Quel mystère ! Quelle joie aussi d’entendre cet Evangile et cette assurance de Jésus qui nous assure de sa présence et de son action à nos côtés.
Ne vous inquiétez pas, même si vous avez tout défait, vous serez parfaits, par l’amour de Dieu.
Méditation Mgr Emmanuel Gobilliard
... puisque c’est d’abord Jésus qui a vécu cette perfection ; puisque c’est le Père qui est la mesure de cette perfection ; alors cela signifie que Dieu ne nous demande pas quelque chose d’impossible.
Tout repose d’abord sur son don à lui. Dieu ne nous demande pas d’être parfaits à la force du poignet, ou de notre intelligence, ou de notre volonté, ni même de notre spiritualité.
Dieu nous demande d’abord cette perfection d’accueillir son don, selon un des plus beaux mots du christianisme : la grâce.
Notre perfection chrétienne est d’abord un moment de grâce. L’Esprit du Père de Jésus est en nous.

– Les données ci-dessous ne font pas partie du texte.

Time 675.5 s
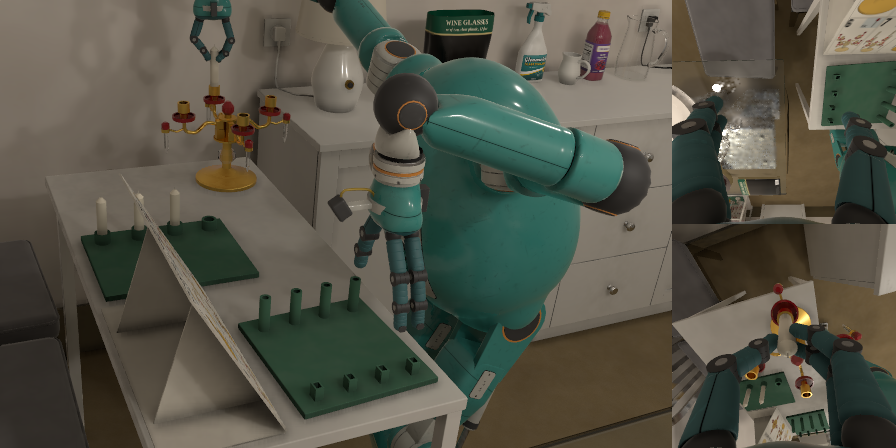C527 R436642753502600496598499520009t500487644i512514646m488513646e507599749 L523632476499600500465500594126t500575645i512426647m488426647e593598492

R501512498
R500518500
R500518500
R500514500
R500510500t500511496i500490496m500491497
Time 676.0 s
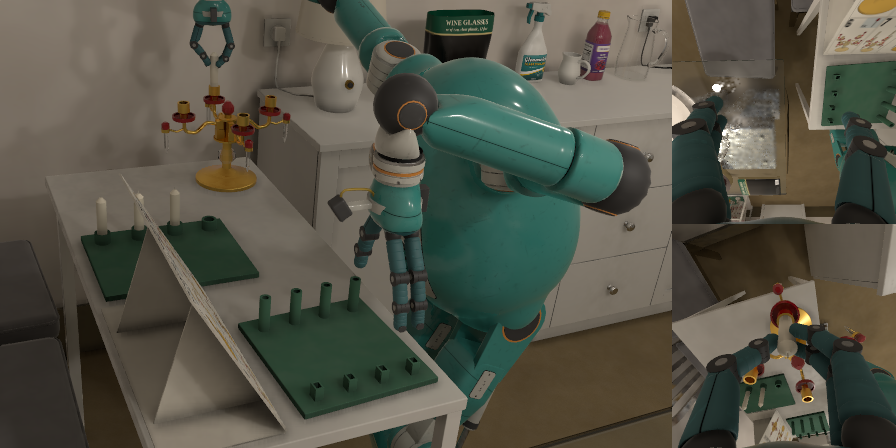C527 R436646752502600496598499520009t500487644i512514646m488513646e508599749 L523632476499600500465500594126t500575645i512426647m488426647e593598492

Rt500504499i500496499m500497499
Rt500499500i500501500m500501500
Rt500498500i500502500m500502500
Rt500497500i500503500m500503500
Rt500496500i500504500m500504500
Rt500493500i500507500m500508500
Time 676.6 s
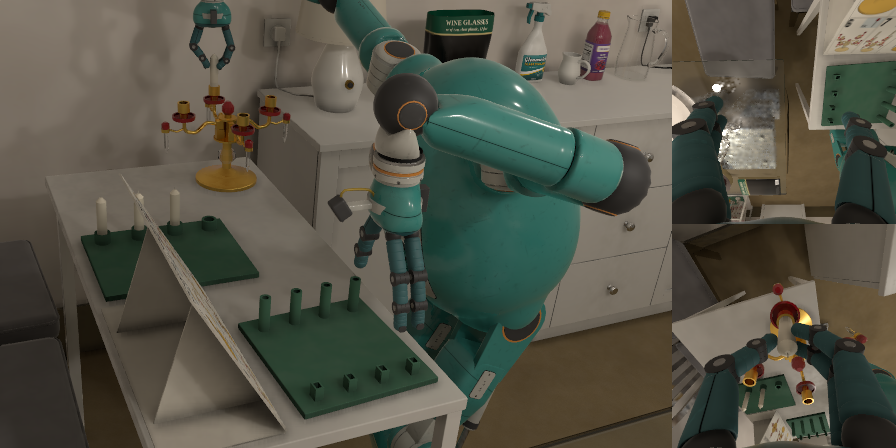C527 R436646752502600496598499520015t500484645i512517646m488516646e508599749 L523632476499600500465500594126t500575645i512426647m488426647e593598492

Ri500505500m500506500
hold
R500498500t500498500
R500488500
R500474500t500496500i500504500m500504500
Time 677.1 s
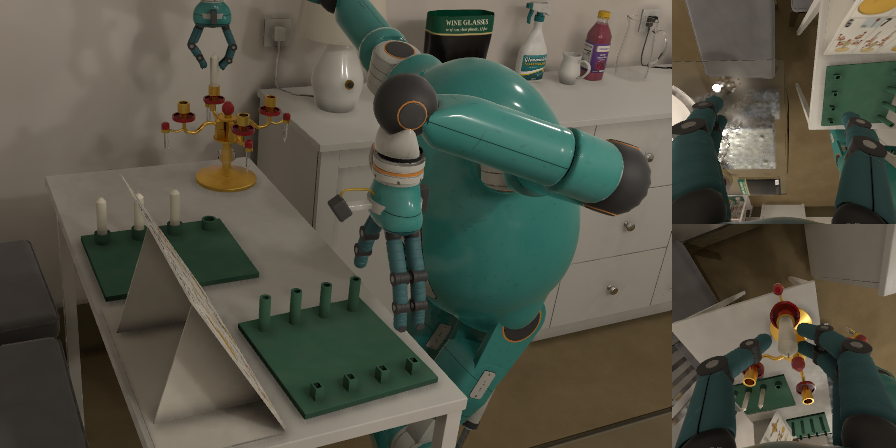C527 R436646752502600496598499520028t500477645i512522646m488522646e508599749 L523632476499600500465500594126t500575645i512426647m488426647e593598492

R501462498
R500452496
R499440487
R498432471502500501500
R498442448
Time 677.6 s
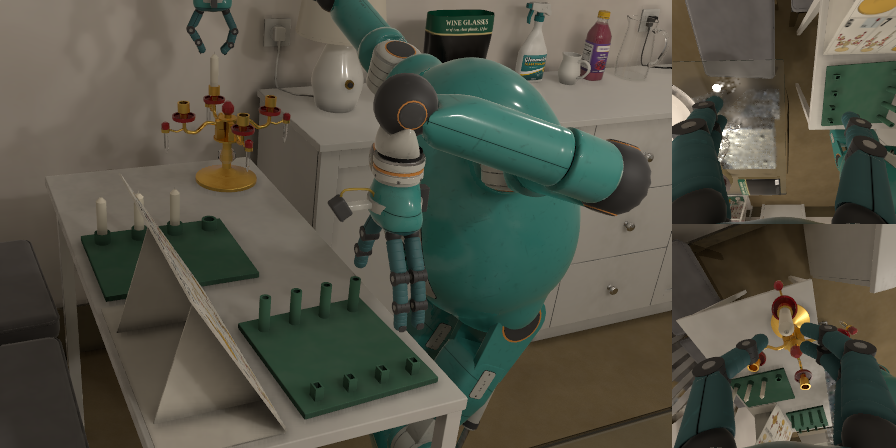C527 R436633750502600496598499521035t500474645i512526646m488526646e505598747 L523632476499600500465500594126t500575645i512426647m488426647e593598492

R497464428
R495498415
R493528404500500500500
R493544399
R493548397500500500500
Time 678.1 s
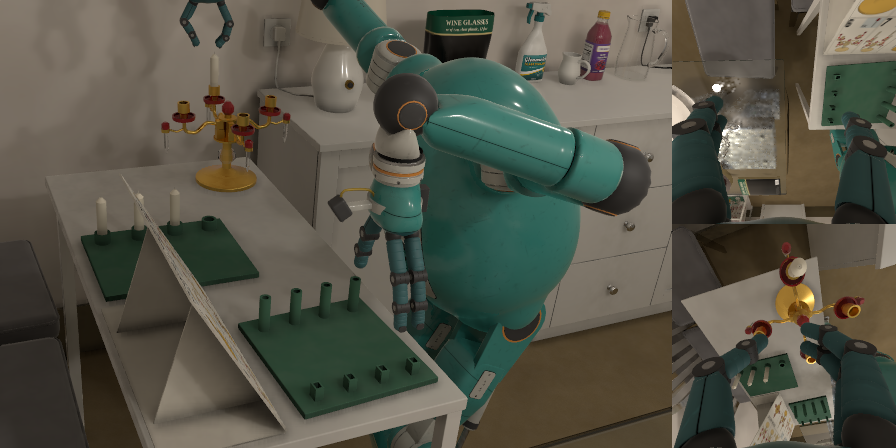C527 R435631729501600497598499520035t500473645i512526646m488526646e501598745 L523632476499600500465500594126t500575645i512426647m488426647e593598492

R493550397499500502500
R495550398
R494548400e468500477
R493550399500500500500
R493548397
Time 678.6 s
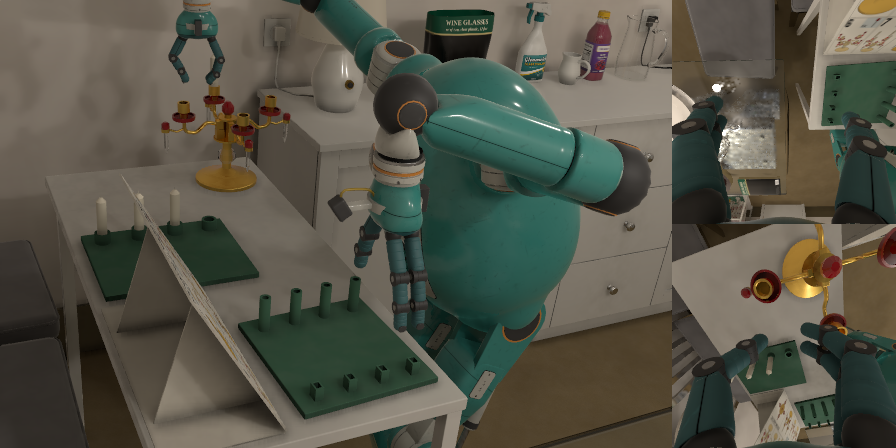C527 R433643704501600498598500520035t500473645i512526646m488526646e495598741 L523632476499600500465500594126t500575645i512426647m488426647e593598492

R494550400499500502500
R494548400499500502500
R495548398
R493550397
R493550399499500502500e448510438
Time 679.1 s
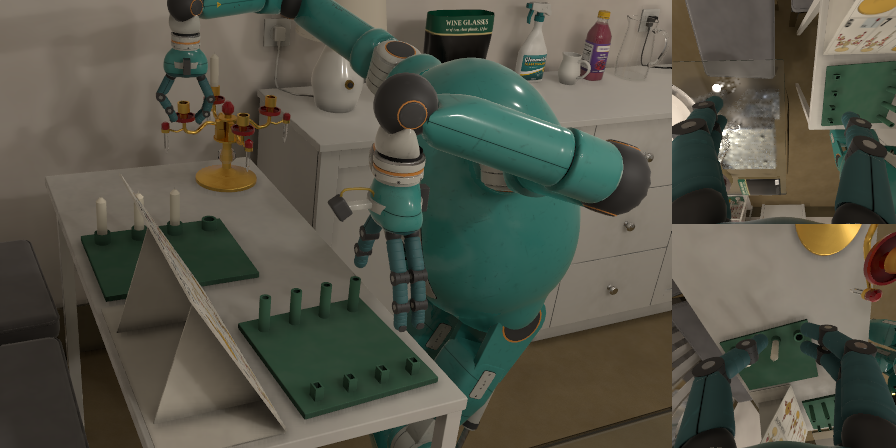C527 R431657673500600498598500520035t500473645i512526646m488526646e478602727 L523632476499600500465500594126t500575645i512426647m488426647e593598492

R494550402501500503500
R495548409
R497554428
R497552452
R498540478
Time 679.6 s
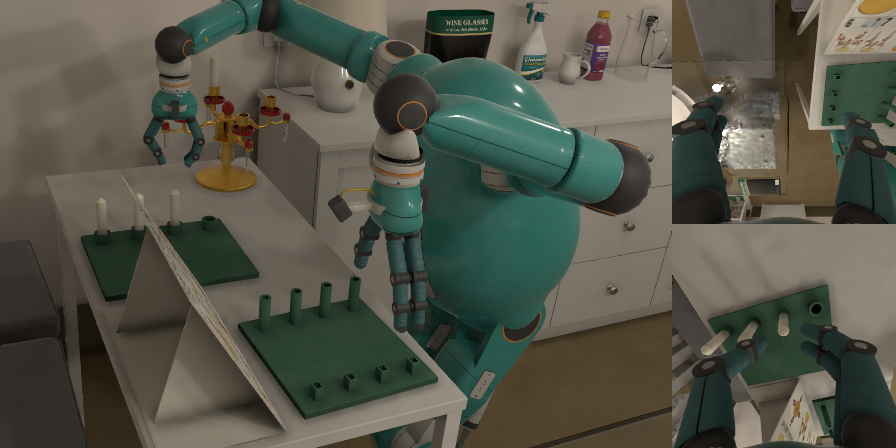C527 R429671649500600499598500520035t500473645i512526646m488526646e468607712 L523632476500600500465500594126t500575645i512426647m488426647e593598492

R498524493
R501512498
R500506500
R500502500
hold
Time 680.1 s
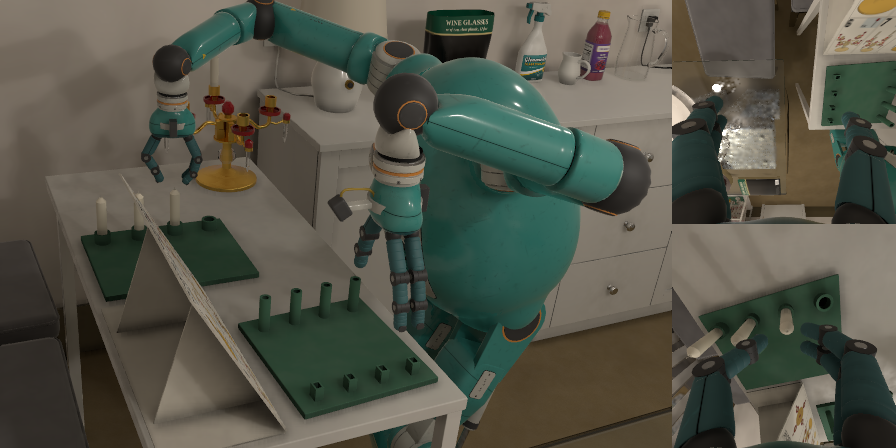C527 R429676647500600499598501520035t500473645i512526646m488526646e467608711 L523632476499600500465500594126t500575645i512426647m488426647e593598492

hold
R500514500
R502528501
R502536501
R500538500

Vous pensez ne pas être parfaits ? Pourtant, chaque fois que vous accueillez la grâce de Dieu, vous êtes parfaits.
Chaque fois que vous recevez le Corps du Christ, vous êtes parfaits.
Et de cette perfection, on ne doit pas en rougir ni en avoir peur, ni s’en vanter, car elle ne vient pas d’abord de nous mais de Dieu.
Frère Gilbert Narcisse
Donne ce que tu ordonnes, Seigneur, et ordonne ce que tu veux !
Saint Augustin
L’amour des ennemis est défini dans la suite du verset : «Priez pour ceux qui vous persécutent.»
L’amour est une prière en mots et en actes, un travail, un engagement pour permettre à mon ennemi de devenir pleinement l’enfant de Dieu qu’il est déjà.
Jésus n’a jamais promis que l’ennemi deviendra ami, il a déclaré que l’amour de l’ennemi est la voie de la perfection.